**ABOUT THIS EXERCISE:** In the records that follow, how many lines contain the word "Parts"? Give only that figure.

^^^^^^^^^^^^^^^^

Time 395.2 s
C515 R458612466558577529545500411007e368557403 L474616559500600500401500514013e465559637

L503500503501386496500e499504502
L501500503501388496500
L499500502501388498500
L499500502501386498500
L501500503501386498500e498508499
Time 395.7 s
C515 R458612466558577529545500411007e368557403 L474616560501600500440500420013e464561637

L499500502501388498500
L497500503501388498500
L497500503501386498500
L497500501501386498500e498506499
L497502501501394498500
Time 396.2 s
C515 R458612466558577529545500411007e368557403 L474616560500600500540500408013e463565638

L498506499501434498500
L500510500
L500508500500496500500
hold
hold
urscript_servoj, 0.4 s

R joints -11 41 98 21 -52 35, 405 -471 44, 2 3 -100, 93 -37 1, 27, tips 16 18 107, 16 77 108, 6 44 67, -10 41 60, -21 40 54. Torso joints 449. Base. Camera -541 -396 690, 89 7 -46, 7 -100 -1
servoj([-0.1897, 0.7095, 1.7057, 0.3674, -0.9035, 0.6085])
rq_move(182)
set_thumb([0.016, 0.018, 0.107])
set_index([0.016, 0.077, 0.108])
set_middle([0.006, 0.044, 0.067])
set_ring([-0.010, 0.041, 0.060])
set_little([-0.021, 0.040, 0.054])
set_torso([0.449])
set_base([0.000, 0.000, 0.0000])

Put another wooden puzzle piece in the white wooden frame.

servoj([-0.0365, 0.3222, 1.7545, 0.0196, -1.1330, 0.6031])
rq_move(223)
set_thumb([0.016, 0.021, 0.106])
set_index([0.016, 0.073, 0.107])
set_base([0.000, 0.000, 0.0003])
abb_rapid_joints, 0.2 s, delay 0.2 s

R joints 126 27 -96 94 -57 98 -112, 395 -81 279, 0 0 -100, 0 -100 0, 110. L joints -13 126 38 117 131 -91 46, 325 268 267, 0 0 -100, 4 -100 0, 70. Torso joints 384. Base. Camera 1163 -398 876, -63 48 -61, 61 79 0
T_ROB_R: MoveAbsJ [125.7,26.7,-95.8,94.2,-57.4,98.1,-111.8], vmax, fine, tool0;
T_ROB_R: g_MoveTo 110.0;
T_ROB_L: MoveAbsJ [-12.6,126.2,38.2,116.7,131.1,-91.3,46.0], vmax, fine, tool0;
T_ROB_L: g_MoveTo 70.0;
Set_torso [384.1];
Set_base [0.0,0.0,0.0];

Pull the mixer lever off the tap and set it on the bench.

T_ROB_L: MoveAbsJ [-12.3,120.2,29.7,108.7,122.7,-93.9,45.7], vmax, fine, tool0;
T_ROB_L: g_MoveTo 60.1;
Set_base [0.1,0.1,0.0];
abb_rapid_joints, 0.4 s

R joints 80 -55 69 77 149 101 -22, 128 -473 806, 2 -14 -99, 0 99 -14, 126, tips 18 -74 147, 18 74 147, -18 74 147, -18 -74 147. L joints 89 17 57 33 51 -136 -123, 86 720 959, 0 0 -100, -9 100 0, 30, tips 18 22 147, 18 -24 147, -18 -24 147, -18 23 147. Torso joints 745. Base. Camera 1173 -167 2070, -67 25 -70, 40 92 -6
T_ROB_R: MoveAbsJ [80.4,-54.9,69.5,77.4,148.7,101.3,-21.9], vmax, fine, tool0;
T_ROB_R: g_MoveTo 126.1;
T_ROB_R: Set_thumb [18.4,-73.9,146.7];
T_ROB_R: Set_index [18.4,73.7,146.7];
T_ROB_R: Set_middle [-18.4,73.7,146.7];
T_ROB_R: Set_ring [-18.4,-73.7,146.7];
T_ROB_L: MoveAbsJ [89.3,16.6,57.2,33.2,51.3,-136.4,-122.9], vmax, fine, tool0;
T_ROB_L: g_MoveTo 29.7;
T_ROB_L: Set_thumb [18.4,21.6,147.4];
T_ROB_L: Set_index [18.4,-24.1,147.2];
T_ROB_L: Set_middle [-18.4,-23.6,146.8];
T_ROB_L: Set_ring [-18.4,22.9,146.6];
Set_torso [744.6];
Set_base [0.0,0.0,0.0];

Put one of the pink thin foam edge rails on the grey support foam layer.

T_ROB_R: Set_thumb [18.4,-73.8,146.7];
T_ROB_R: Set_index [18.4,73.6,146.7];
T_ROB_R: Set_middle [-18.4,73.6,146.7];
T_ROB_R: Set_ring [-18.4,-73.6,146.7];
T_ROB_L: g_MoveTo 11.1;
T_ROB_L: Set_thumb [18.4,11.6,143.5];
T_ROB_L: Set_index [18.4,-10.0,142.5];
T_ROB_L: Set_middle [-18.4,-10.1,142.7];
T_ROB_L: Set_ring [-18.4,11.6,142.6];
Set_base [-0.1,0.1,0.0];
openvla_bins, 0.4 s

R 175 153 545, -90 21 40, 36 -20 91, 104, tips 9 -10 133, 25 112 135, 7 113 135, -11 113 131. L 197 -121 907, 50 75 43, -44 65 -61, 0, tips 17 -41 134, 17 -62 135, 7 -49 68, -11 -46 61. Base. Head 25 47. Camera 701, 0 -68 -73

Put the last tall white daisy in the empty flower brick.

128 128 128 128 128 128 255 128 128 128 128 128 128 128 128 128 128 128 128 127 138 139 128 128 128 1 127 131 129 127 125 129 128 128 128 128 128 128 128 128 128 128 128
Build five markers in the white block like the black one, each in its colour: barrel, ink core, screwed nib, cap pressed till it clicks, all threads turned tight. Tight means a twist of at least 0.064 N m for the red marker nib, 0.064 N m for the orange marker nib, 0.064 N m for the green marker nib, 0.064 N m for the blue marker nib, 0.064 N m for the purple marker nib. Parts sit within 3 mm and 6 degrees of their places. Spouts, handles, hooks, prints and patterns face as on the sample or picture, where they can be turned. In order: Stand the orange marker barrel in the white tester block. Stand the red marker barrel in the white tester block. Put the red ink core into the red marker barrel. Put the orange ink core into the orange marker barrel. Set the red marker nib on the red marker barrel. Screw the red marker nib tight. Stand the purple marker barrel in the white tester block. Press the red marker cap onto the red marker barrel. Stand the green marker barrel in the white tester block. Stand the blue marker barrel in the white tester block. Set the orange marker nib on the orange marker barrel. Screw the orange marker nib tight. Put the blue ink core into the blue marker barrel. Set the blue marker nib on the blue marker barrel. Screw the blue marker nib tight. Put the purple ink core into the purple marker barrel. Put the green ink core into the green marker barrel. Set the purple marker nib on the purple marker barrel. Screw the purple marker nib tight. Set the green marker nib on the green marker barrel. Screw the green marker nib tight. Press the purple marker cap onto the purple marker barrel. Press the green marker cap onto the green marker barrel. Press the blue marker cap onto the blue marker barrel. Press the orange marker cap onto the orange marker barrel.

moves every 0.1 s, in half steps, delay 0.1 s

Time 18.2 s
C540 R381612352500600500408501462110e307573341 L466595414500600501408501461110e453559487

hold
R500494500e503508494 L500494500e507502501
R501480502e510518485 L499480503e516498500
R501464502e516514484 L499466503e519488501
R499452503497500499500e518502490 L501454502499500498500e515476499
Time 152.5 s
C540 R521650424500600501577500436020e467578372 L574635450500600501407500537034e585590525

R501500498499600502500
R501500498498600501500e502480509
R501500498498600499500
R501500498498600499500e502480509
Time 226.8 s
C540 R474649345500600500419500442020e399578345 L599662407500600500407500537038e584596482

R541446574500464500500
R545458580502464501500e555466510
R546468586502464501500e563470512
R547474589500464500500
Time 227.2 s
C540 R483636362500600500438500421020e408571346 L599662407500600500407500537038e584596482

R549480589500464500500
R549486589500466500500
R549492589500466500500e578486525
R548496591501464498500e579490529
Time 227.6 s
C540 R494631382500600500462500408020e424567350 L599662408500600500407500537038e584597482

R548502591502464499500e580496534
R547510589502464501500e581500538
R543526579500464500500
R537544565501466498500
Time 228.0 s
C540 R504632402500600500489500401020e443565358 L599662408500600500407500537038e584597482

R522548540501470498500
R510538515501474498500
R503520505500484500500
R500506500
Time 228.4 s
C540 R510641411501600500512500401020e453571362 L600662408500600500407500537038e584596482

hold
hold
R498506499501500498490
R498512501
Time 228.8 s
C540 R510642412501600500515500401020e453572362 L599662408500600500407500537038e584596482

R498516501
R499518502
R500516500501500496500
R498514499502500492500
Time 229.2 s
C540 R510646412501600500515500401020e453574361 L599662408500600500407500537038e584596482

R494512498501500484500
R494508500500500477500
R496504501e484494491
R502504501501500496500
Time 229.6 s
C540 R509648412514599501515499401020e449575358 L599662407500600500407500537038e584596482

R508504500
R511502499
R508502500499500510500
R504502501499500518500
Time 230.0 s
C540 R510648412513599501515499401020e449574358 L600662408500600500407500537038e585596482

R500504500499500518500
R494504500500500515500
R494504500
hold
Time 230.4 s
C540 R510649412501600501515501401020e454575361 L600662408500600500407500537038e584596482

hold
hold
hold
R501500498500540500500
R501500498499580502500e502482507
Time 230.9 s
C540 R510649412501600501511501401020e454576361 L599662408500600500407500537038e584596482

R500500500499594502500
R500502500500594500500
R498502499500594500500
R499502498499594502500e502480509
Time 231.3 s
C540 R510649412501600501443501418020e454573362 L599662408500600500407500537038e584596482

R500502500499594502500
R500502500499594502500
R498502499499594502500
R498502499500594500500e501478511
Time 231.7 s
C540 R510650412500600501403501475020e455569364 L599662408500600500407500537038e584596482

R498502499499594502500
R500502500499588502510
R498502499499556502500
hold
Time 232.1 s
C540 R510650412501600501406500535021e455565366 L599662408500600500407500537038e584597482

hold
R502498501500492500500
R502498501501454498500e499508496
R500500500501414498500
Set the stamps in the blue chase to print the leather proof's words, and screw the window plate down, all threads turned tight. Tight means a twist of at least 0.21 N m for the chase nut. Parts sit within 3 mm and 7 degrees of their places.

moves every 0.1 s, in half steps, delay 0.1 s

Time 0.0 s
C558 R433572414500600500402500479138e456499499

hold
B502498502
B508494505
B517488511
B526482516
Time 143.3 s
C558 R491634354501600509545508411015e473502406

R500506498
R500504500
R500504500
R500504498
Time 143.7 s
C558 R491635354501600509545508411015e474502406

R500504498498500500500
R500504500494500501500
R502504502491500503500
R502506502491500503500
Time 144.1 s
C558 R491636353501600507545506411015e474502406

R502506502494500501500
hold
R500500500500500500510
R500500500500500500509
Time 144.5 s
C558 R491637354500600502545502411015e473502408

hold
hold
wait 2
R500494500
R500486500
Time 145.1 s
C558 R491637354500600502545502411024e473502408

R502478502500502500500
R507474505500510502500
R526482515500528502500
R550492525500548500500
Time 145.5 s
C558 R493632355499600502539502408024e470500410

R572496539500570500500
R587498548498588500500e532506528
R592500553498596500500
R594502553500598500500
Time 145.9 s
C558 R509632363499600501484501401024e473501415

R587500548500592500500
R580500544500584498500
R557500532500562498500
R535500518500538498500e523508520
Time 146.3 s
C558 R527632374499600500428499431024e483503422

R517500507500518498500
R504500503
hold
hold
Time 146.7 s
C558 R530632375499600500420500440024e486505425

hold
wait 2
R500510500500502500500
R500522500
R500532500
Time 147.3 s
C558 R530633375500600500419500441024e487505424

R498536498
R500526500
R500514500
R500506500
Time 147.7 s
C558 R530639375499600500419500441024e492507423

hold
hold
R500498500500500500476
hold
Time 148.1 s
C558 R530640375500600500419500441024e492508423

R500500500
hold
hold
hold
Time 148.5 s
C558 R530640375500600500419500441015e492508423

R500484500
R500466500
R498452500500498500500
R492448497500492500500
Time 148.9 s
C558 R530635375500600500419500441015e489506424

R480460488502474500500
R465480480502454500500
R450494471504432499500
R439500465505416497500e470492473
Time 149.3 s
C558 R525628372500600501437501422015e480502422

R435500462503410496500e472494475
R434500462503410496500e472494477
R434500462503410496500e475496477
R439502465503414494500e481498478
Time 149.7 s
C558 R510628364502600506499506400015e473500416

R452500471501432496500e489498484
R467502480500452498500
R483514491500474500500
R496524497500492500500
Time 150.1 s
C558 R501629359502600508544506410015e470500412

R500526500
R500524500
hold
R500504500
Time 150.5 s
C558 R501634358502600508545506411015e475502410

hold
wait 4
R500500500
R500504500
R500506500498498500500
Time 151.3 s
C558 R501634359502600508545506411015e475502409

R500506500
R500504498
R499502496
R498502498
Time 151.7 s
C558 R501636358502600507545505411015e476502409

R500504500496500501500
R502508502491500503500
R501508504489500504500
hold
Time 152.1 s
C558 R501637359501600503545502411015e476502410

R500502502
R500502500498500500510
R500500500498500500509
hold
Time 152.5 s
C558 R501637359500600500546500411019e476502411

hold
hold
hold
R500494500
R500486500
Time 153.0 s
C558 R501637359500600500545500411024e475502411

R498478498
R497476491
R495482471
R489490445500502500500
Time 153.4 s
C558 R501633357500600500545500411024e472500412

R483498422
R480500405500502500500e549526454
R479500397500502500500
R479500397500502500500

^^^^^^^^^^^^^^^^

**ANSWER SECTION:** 2